Microservices

Microservices are a software development technique - a variant of the Service Oriented Architecture (SOA) structural style - that arranges an application as a collection of loosely coupled services

What are microservices?

Microservices - also known as the microservice architecture - is an architectural style that structures an application as a collection of services that are

  • Highly maintainable and testable
  • Loosely coupled
  • Independently deployable
  • Organized around business capabilities
  • Owned by a small team

The microservice architecture enables the rapid, frequent and reliable delivery of large, complex applications. It also enables an organization to evolve its technology stack.

Snippet from Wikipedia: Microservices

In software engineering, a microservice architecture is an architectural pattern that arranges an application as a collection of loosely coupled, fine-grained services, communicating through lightweight protocols. One of its goals is to enable teams to develop and deploy their services independently.
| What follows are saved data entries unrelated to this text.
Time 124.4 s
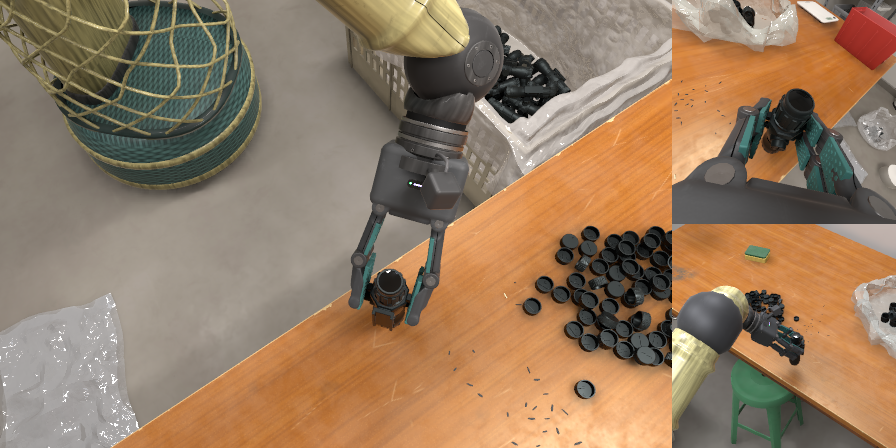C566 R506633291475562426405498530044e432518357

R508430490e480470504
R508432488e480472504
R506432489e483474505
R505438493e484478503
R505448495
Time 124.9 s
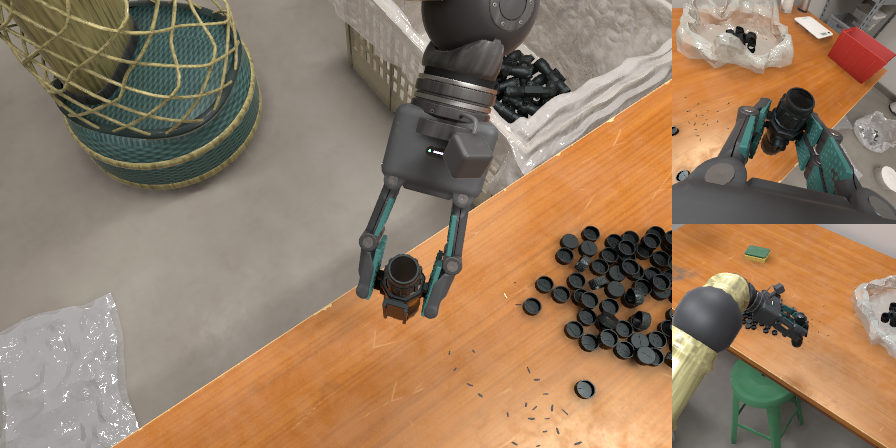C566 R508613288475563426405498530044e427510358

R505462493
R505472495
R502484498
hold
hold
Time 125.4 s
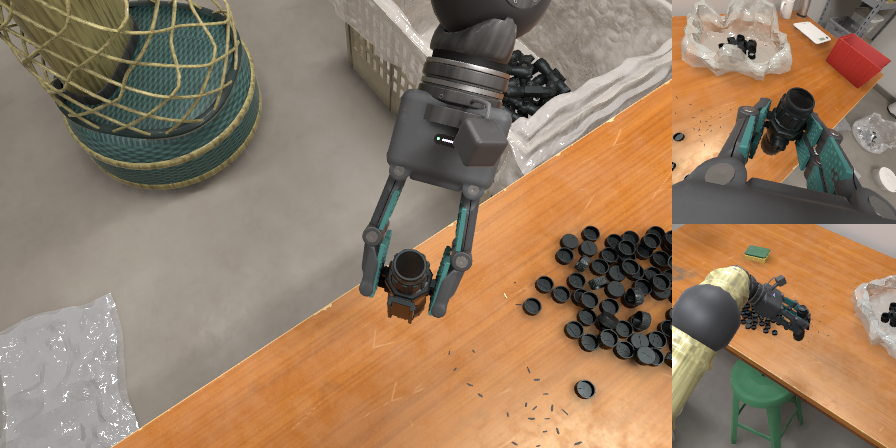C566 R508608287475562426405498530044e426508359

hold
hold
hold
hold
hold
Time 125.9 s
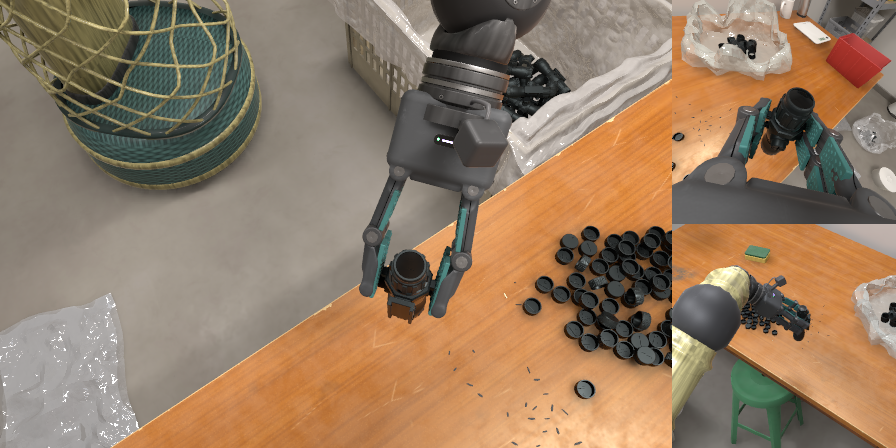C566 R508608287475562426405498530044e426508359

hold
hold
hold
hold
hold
This is achieved by reducing several dependencies in the codebase, allowing developers to evolve their services with limited restrictions, and hiding additional complexity from users. Consequently, organizations can develop software with rapid growth and scalability, as well as use off-the-shelf services more easily. Communication requirements are reduced. These benefits come with the cost of maintaining decoupling, so a microservice architecture may be suitable only if the application is too complex to manage as a monolith. Interfaces need to be designed carefully and treated as public API. One technique used is having multiple interfaces on the same service or multiple versions of the same service to avoid disrupting existing users of the code.

A microservice is analogous to bounded context in domain-driven design.